Heinz Hall, dedicated in 1971 and last renovated in 2015, is the cornerstone of the Cultural District of Pittsburgh. This cultural-entertainment focal point of the Golden Triangle has helped spur the continuing economic and cultural revitalization of downtown Pittsburgh. With its international reputation for grandeur and excellence as a concert hall and showplace, the 2,675‑seat Heinz Hall is home of the Pittsburgh Symphony Orchestra.
The Hall is centrally located near Gateway Center, PPG Place, Dominion Tower, Fifth Avenue Place and Liberty Center, and within walking distance of Heinz Field, PNC Park and the CONSOL Energy Center. The Cultural District offers many restaurants, hotels and parking facilities within easy walking distance to the Hall.
The structure evolved from its origin in 1927 as the Loew’s Penn Theater to its renovation and dedication as Heinz Hall for the Performing Arts in 1971 — “a gift to the Pittsburgh Symphony Society from the Howard Heinz Endowment . . . to encourage, foster and perpetuate the performing arts in the Greater Pittsburgh area.” Each year more than a half-million patrons attend symphony concerts and other attractions, ranging from Pops concerts to children’s concerts to national Broadway touring shows.
Early History: 1880-1927
For 45 years prior to the origin of the Loew’s Penn Theater, the building that stood at this location was the Hotel Anderson. From 1880 to 1925, this hotel provided both accommodations and entertainment. Before 1900, the hotel frequently housed traveling acting companies. The guest list ranged from visiting businessmen to Shakespearean actors. Prior to 1880, the name of the hotel was the St. Clair. Most probably, Edwin Booth (1833-1893), brother of John Wilkes Booth, and his acting company stayed at the St. Clair, or later at the Anderson Hotel, during their many tours across the United States. After 1900, the Anderson developed a somewhat seedy reputation, lost much of its appeal and met its demise.

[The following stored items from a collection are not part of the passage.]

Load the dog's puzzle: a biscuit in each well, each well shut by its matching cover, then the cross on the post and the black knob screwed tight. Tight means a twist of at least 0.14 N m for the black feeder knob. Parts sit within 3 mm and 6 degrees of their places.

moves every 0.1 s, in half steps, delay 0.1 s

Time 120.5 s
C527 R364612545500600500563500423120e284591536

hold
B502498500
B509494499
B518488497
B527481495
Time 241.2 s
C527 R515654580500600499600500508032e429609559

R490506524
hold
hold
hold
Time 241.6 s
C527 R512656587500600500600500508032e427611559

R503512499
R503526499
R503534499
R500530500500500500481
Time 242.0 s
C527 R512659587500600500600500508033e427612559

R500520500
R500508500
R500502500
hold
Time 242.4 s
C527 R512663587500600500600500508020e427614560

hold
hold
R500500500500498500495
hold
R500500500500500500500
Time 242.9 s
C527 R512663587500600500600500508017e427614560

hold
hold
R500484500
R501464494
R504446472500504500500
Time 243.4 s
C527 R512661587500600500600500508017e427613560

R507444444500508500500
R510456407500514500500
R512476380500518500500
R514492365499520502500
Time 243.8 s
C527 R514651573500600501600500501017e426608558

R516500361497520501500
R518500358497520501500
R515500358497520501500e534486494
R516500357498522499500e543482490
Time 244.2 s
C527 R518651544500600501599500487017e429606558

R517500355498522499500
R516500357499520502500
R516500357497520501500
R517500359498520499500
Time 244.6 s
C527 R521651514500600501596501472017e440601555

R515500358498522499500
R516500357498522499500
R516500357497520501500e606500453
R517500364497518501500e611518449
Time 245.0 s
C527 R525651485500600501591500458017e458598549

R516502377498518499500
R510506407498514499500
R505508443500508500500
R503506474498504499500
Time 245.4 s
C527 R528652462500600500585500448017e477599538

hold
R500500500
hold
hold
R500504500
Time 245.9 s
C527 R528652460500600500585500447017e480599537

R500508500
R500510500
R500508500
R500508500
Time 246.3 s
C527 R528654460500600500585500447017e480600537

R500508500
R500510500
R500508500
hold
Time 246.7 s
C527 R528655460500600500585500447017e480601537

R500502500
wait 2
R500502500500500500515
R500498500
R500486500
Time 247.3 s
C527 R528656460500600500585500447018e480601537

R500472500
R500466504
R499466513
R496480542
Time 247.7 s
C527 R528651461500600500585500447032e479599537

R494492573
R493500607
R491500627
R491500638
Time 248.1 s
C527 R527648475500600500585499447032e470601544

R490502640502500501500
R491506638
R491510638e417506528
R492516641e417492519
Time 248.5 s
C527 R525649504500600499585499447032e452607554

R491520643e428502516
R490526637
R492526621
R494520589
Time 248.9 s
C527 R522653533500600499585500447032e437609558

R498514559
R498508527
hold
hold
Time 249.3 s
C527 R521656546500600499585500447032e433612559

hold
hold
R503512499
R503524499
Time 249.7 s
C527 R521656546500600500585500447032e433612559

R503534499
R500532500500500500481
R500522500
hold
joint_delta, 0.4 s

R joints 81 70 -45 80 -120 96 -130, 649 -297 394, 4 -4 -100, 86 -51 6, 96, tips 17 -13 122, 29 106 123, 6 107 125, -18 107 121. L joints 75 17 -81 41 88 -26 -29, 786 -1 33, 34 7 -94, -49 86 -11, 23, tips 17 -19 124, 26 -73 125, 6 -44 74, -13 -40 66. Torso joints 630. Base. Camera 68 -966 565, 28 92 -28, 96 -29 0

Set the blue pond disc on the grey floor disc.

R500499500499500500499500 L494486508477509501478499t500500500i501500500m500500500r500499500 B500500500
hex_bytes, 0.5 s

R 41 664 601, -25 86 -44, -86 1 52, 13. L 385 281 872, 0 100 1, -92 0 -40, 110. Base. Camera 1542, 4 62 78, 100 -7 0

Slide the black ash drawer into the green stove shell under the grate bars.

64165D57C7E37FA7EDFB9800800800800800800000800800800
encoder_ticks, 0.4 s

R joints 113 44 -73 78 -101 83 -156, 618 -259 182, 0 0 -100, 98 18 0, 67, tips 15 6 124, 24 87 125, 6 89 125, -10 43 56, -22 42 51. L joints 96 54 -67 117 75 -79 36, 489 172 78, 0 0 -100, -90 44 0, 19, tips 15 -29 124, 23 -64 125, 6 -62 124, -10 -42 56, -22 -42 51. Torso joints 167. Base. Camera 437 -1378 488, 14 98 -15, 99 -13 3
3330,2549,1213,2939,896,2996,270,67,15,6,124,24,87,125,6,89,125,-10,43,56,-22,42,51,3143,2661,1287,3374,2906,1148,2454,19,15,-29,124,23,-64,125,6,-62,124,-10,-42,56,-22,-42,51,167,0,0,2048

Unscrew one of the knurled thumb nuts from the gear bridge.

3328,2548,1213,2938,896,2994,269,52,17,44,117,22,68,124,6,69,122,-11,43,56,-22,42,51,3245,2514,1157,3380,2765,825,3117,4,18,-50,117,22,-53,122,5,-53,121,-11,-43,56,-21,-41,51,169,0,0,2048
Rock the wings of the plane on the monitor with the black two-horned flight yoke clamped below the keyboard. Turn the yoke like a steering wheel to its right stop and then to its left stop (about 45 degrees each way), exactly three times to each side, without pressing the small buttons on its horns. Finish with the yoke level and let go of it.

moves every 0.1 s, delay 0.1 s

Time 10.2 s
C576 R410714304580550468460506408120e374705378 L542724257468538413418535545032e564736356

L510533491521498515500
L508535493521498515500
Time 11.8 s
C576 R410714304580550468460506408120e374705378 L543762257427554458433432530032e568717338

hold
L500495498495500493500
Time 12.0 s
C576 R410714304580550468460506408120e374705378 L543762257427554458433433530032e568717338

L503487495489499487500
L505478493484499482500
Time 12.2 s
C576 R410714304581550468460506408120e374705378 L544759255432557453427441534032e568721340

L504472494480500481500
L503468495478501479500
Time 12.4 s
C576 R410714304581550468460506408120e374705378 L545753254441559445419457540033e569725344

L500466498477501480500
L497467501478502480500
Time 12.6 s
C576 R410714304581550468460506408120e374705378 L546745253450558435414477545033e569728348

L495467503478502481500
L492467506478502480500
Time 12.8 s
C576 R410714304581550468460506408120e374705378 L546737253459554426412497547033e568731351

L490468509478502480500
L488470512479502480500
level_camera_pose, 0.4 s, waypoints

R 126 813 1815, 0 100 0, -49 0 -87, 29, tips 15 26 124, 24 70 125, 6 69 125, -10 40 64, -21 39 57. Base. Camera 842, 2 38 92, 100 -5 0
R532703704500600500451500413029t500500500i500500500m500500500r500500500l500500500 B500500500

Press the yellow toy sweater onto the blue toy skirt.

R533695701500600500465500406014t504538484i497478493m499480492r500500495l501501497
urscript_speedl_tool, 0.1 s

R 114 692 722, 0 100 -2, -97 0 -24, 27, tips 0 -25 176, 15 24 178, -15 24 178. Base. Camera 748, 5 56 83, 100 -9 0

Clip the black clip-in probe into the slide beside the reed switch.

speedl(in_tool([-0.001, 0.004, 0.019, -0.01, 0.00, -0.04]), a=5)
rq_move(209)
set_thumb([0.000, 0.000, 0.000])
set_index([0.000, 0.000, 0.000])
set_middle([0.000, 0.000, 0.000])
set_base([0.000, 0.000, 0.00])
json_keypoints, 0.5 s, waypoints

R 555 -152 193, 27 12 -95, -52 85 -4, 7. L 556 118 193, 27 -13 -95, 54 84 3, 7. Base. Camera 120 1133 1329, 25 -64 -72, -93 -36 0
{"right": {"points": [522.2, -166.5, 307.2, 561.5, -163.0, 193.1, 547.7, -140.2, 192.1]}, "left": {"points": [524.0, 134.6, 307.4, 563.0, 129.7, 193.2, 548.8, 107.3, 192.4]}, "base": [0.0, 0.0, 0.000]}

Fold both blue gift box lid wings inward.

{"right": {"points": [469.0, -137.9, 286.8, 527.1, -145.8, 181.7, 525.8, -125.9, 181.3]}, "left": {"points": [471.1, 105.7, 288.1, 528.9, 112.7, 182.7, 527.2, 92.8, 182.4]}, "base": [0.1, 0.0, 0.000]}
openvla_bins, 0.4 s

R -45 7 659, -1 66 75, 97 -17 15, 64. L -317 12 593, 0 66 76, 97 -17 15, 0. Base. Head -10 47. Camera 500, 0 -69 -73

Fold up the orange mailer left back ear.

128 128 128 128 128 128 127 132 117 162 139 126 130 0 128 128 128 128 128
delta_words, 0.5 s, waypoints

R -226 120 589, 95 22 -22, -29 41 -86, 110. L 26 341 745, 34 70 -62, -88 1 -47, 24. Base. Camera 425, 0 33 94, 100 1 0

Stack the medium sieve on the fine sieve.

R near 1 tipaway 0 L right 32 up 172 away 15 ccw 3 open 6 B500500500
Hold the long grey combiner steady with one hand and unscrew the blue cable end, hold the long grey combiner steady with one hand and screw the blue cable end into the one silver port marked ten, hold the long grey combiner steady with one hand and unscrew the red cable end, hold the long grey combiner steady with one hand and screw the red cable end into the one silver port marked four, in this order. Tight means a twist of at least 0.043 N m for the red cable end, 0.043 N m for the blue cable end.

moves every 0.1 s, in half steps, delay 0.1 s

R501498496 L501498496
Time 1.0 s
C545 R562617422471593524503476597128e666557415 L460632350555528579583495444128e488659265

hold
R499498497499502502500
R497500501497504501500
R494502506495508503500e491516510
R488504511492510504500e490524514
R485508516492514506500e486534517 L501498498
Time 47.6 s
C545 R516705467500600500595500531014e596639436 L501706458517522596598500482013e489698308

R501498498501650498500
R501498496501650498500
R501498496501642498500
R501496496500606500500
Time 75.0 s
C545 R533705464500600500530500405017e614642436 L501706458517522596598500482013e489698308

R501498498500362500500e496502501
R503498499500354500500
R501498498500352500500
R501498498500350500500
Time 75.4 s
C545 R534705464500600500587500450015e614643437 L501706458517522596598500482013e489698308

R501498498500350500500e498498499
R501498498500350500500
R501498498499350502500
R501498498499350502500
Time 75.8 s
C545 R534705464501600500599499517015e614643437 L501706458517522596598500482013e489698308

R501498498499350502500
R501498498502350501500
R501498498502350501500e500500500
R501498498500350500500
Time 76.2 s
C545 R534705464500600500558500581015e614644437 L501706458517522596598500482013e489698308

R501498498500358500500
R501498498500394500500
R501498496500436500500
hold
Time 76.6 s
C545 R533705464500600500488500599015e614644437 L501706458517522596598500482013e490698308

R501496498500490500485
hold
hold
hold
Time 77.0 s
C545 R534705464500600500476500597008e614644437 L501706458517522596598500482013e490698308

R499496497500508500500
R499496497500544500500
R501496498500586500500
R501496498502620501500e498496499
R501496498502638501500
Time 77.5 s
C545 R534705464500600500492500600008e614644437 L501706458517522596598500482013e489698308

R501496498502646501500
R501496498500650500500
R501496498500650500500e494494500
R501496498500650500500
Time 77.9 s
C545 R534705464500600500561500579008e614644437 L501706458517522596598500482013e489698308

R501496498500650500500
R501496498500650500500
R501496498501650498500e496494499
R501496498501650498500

Built on the same location as the Anderson, the Loew’s Penn Theater was constructed in 1927. Motion picture magnate Marcus Loew hired the architectural firm of Rapp & Rapp to design the opulent movie house. Known as Pittsburgh’s “Temple of the Cinema,” the building was regarded as the most magnificent theater between New York and Chicago. Audible gasps from first-nighters would be heard as they entered the Grand Lobby on opening night of the rococo showplace. A marble staircase led from the Grand Lobby with its 50-foot-high vaulted Venetian ceiling supported by massive ornamental columns.
Bronze and crystal chandeliers and imported silk damask draperies and hangings
complimented the lobby artwork. An organ, which would be destroyed in a 1936 flood, was touted to be “the greatest musical instrument the world has ever known.” Those in attendance were treated to a two-hour silent film and live stage show.
Such spectaculars were not restricted to Pittsburgh. In the early decades of the century, Americans flocked in droves to similarly designed theaters. These flamboyant and stately palaces were built of the most costly materials, embellished with gold leaf cherubs, crystal chandeliers, Carrara marble and Persian tiles.
With the advent of television, declining attendance and the rising costs of maintaining such landmarks, the Penn Theater, in line with the nation’s other great movie palaces, was forced to shut its doors in 1964. The building then sat vacant for five years. Destined to be demolished to make way for a parking lot, the building was nearly destroyed until the Pittsburgh Symphony intervened. The Orchestra was searching for a new home, having outgrown Carnegie Music Hall and the Syria Mosque, and the economic advantages to recycling the well-constructed theater were clearly apparent. To explore the feasibility of using the building, Henry J. Heinz II and Charles Denby, president of the Pittsburgh Symphony Society, toured the old movie palace. Together they had the vision to look past the rundown interior and see that with proper restoration the hall could be a brilliant cultural center. Along with Adolph W. Schmidt, president of the A. W. Mellon Educational and Charitable Trust, and Theodore L. Hazlett, Jr., representing the Allegheny Conference and the Urban Redevelopment Authority of Pittsburgh, these men worked with the architectural firm of Stotz, Hess, MacLachlan & Fosner to begin the construction.